Il presente della narrazione coincide con l’incontro tra Rustichello da Pisa e Marco Polo nelle prigioni genovesi, dopo la battaglia di Curzola dell’8 settembre 1298, in cui i veneziani subiscono una sanguinosa sconfitta. Rustichello sarà colui che convincerà Marco Polo a trascrivere le proprie gesta, e che darà loro una prima forma scritta. A partire da lì è un continuo passaggio tra il presente, ossia l’evoluzione del rapporto tra Marco e Rustichello (che rappresenta anche il lato più comico del fumetto, oltre che una riflessione su cosa significhi raccontare, e sui confini non sempre chiari e definiti tra realtà e finzione), e il racconto in senso cronologico delle principali tappe del viaggio di Marco Polo, che parte con un Marco adolescente a Venezia, e giunge fino alla Cina del Kubilai Khan, di cui Marco, ormai uomo, diventerà ambasciatore, consigliere e amico.
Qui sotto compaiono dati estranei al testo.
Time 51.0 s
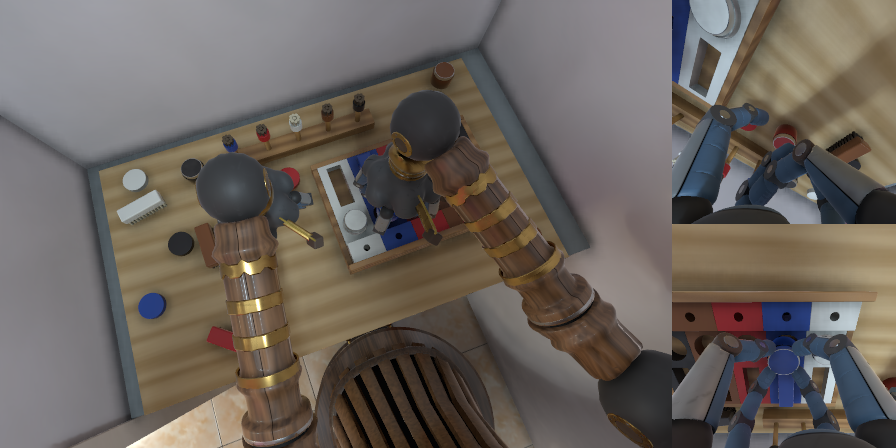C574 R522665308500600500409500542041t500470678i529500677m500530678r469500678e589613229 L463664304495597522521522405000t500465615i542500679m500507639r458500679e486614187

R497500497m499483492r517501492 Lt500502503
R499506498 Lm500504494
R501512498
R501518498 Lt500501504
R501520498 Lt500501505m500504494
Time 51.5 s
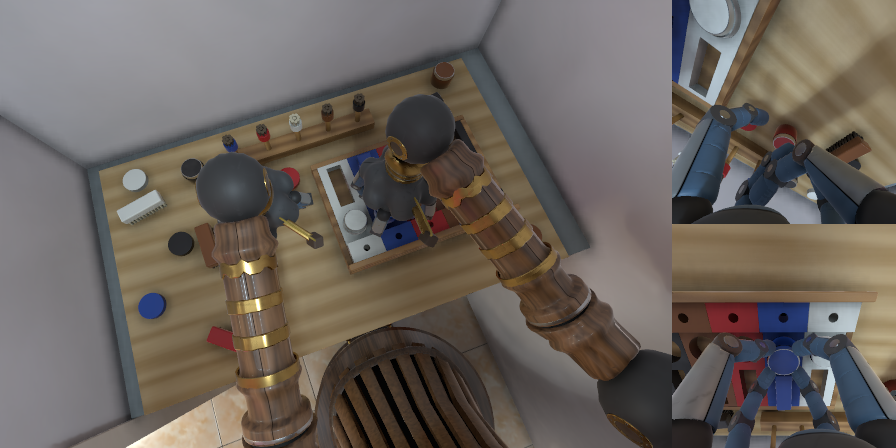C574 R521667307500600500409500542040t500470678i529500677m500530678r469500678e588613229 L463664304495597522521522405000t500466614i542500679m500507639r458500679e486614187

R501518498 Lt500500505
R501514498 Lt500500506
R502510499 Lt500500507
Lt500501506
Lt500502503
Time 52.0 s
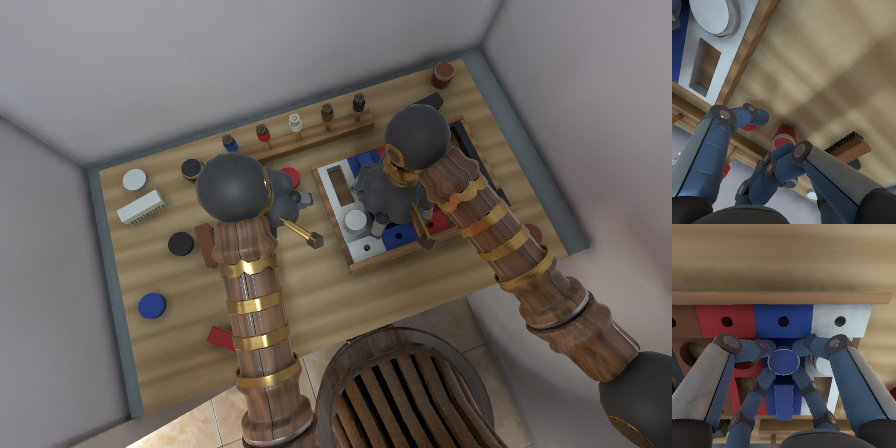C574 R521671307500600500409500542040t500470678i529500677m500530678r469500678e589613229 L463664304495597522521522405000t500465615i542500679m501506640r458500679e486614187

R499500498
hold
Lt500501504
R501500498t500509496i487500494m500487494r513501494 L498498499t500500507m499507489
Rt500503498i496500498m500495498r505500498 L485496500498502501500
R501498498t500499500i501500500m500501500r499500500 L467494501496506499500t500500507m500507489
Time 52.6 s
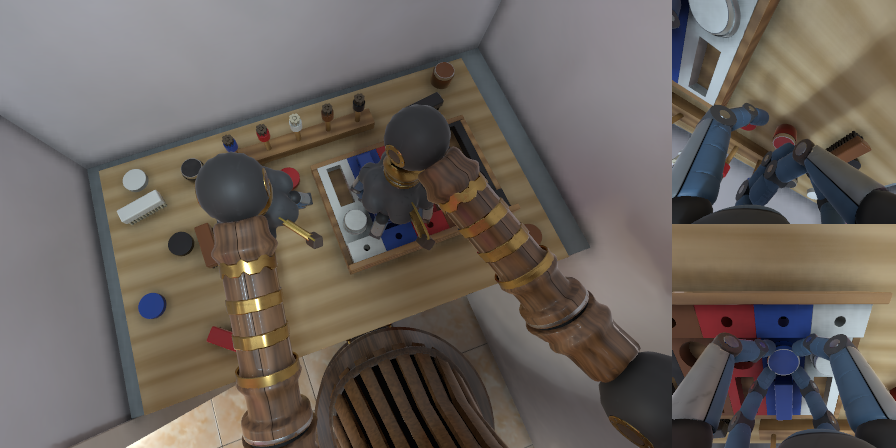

Viaggio che è inevitabilmente anche un percorso di formazione, come chiosano a un certo punto nella storia due draghi parlanti, rivolgendosi extradiegeticamente al lettore:

– “Mi piace che il personaggio principale cambi.”
– “Il personaggio principale?”
– “Saresti tu. L’evoluzione del protagonista è bene. Volge il tutto verso il romanzo di formazione.”
– “Verso cosa?”
– “Romanzo di formazione.”
– “Non ho mai capito se il romanzo di formazione forma chi legge o chi viene letto.”

C’è spazio anche per il non detto, per ciò che si sceglie di non raccontare ma solo di suggerire tra le righe (o meglio tra una vignetta e l’altra, nello spazio bianco). Forse perché è anche più importante di quanto può essere tramandato, e quindi deve essere preservato, tenuto segreto: cioè l’impossibile storia d’amore tra Marco Polo e la bella Kökechin, promessa sposa dell’Ilkhan della Persia, parente e vassallo del Grande Khan.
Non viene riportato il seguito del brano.